Из всего экипажа и пассажиров лишь шесть человек, закаленных множеством превратностей судьбы, четко представляли себе, что их ждет; остальные же будущие колонисты были женщинами, детьми и робкими мужчинами. Незнакомые пейзажи, неизведанная сельва, источающая манящие ароматы новых цветов и фруктов, влекли к себе и в то же время пугали. И теперь все они столпились у борта, чтобы посмотреть на тех, кому предстояло стать их проводникам и и наставниками на том трудном пути, на который им предстояло ступить.

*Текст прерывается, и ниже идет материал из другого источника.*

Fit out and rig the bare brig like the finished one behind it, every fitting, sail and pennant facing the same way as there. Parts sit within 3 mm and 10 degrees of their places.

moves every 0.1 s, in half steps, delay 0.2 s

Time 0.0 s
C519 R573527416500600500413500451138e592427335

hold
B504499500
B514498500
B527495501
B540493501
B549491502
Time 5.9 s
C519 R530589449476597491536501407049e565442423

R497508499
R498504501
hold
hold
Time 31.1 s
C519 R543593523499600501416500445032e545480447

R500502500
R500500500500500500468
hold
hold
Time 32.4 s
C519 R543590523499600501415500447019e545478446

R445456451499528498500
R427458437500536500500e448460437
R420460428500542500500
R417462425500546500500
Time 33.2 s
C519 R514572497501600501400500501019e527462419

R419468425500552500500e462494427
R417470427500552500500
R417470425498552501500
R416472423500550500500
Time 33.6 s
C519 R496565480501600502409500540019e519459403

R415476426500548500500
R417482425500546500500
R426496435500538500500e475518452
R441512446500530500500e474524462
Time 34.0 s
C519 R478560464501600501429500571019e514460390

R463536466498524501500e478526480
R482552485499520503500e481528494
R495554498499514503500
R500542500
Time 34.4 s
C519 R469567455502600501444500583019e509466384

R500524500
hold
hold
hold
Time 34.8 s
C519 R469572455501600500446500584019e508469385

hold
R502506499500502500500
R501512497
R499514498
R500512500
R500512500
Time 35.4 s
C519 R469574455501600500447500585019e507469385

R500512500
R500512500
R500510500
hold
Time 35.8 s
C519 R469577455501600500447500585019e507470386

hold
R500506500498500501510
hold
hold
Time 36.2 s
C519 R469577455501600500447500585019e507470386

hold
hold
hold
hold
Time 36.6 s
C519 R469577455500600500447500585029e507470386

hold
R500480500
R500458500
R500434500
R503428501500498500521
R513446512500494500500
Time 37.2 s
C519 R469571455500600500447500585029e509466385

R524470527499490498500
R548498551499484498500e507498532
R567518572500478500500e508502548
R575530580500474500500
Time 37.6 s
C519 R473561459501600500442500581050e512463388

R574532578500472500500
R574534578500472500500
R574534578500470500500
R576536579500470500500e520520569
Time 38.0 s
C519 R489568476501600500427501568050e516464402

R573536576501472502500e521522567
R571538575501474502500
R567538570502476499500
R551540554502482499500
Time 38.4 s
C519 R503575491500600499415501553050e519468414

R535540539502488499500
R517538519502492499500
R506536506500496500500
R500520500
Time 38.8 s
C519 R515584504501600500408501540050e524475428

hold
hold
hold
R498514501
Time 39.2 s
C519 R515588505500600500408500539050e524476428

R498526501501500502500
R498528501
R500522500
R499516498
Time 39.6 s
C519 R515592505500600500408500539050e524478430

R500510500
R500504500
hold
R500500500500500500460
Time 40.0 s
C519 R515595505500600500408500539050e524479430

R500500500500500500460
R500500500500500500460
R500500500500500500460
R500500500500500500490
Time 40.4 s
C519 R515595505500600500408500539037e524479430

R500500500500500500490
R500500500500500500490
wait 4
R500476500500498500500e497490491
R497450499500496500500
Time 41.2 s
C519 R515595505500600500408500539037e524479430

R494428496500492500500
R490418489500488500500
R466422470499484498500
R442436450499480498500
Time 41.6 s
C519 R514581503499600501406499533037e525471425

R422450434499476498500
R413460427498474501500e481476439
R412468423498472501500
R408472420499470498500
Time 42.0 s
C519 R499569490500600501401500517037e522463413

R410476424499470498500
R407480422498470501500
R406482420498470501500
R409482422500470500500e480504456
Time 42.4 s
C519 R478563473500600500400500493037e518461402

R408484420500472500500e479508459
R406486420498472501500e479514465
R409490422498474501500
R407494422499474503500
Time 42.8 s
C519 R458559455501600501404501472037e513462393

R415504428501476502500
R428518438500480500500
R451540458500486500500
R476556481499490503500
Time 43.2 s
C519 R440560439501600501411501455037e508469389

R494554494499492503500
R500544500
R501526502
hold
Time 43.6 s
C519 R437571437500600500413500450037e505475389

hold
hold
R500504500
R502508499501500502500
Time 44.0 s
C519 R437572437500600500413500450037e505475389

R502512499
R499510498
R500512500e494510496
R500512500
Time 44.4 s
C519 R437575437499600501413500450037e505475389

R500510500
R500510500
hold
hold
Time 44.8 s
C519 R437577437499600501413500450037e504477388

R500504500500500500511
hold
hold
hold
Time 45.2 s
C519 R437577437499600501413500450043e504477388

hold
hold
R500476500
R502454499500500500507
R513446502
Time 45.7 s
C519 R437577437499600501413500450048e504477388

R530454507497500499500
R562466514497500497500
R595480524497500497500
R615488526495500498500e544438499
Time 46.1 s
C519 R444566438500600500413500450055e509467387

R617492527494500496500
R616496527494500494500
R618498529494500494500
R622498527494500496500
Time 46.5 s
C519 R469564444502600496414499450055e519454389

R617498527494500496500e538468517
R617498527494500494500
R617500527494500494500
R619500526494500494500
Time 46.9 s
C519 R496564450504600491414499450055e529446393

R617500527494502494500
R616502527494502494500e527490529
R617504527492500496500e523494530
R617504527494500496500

Ингрид, Сьенфуэгос, Гаитике, Арайя и Бонифасио Кабрера приветствовали всех поочередно, после чего канарец поднялся в рубку и, дождавшись, когда смолкнет гул голосов, объявил:

— Прежде всего, я хочу поприветствовать вас в Индиях и пожелать счастья и всяческих благ в Новом Свете, — он нервно откашлялся, поскольку не привык к произносить длинные речи, после чего продолжил: — А кроме того, хочу напомнить, что сейчас вам предоставляется последняя возможность передумать, если у кого-то вдруг возникли сомнения, стоит ли идти до конца.

Большинство выглядело растерянно и смущенно. Наконец, одна женщина, к ногам которой жались двое детишек, решилась заговорить, и в голосе ее прозвучало беспокойство:

— А почему мы должны передумать, сеньор? Или есть что-то такое, о чем вы не сказали нам раньше? Какая-нибудь неизвестная опасность?

— Да нет, ничего такого, насколько я знаю, — поспешил заверить канарец. — Но вон та линия на горизонте — остров Эспаньола; там есть несколько поселений, а также порт, откуда вы в крайнем случае сможете отплыть домой.

— Нам некуда возвращаться, — раздался чей-то голос. — Ни у кого из нас нет дома.

— Это хорошо, — кивнул Сьенфуэгос. — В подобных ситуациях ностальгия оказывается злейшим врагом, — он вновь ненадолго замолчал, после чего продолжил: — Но я хочу, чтобы вы поняли: там живут люди, которые мечтают разбогатеть, добывая золото и жемчуг, а также обращая туземцев в рабов и заставляя их работать на плантациях сахарного тростника... — он пристально наблюдал за ними, словно стараясь понять, о чем они думают. — Но там, где будем жить мы, золото и жемчуг ничего не стоят, сахарный тростник — не более чем сырье для приготовления сладостей, а рабства там нет и никогда не будет. Каждый будет работать сам на себя и вносить свой вклад в общее дело.